Uniform Transfer to Minors Act (UTMA) accounts – also known as Uniform Gifts to Minors Accounts – are an easy, efficient way for family members to set aside money for children, without having to go through the expense of placing funds into a formal trust. But if not properly managed, these accounts can also cause serious problems for younger Supplemental Security Income (SSI) beneficiaries when the account funds suddenly become available resources.
UTMA accounts are custodial accounts set up to hold funds for a minor until he reaches a certain age. Each state has its own regulations governing how UTMA accounts must be established, as well as how long they last, but the basics are the same everywhere. Essentially, an adult creates an account with a bank or brokerage firm, and designates the account as an UTMA account. At the time the account is created, the donor must also pick a custodian for the account, who manages the account for the benefit of the minor, much like a trustee. However, the UTMA account custodian does not have the formal accounting and distribution requirements of a trustee, making UTMA accounts easier, and less costly, to fund and maintain.
Most importantly, especially for parents of children with special needs, at a certain point, often when the minor reaches 18 or 21, state law requires that the UTMA account close. When this happens, all of the funds remaining in the account become the beneficiary’s property. Again, the timing of this distribution depends on the state where the account is held, but all UTMA accounts eventually end, often providing a significant financial windfall to the beneficiary. Because this sudden cash gift can cause problems for SSI (and Medicaid) beneficiaries who face strict asset limits, UTMA accounts may not be appropriate for all children with special needs because of the inherent complications involved when the accounts terminate.
The Social Security Administration (SSA) is fairly forgiving when it comes to UTMA accounts – at first. The accounts do not count as a resource for SSI, meaning that the SSA will not count the funds held in UTMA accounts against a young person applying for SSI. Likewise, any income generated by the UTMA account, and added to the funds already in the account, does not count as income for SSI purposes. As always, should a custodian decide to distribute funds from an UTMA account directly to a beneficiary, or to pay for food or shelter for a beneficiary with funds from the UTMA account, those payments could count as a beneficiary’s income.

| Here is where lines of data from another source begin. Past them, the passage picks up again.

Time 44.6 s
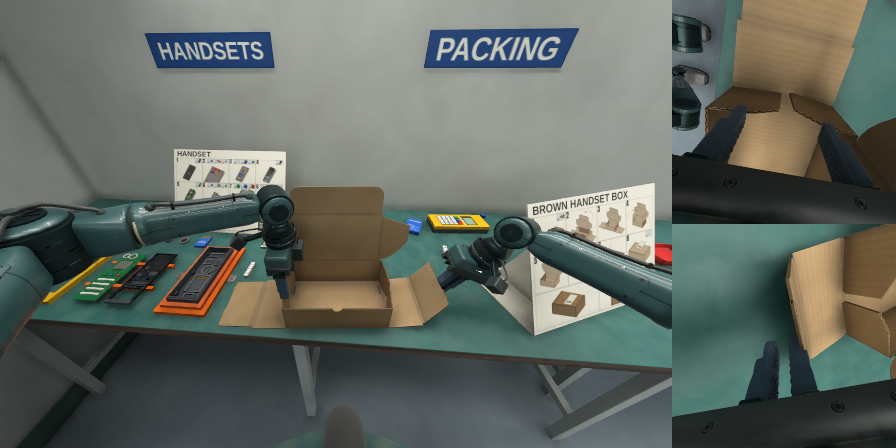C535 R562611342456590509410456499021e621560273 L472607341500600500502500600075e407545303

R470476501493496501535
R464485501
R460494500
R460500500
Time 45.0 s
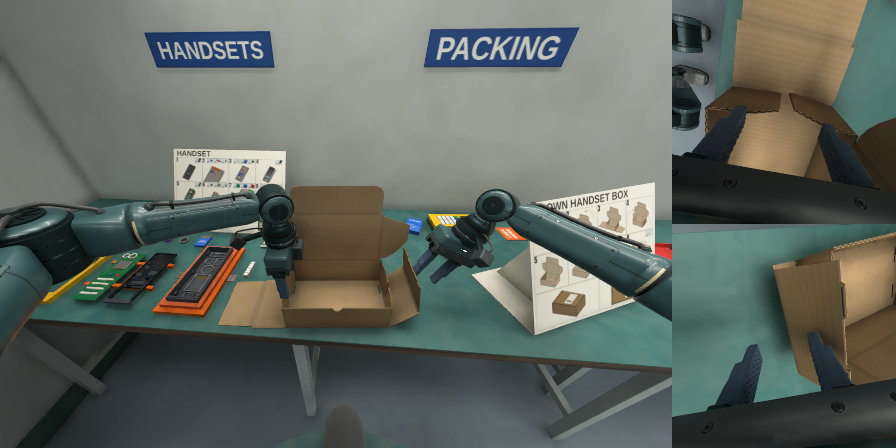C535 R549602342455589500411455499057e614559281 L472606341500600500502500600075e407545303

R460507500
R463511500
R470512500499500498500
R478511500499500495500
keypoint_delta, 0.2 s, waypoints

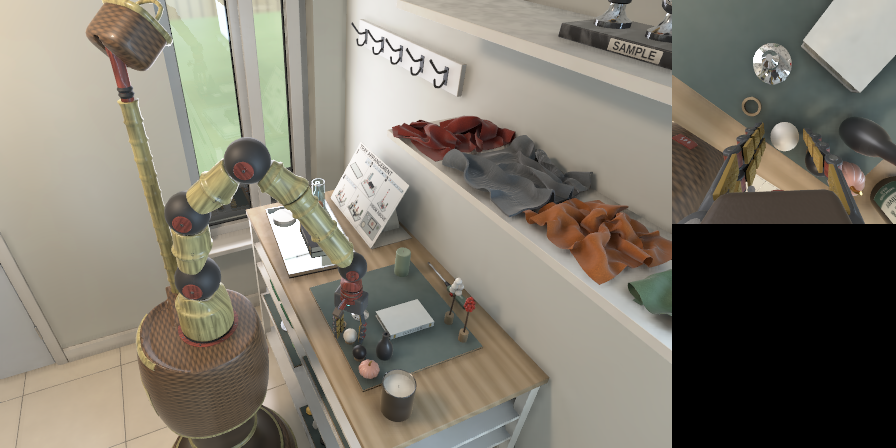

But once the account terminates as required by state law, the funds immediately become an SSI beneficiary’s available resource. This means that a child could qualify for SSI, receive benefits for several years, and then abruptly lose SSI when her UTMA account dissolves. Unfortunately, it’s up to the custodian, and the beneficiary’s family, to determine when the account closes and what to do about it. In fact, the SSA often does not know the account has closed until years later, when it will assess penalties and require the beneficiary to pay back benefits already received.
There is a way to avoid this problem. Before the account terminates, the custodian can transfer the remaining funds into what is called a “first-party” special needs trust, which is a special kind of trust designed to hold an SSI beneficiary’s own assets. There are several restrictions attached to these trusts, including what is known as a “payback provision” designed to reimburse the state for Medicaid benefits, but a loss of SSI benefits is often much worse than the restrictions on the trust.
An experienced special needs planner who is familiar with how UTMA accounts work in your state can help you determine what course of action to take if your child with special needs has an UTMA account.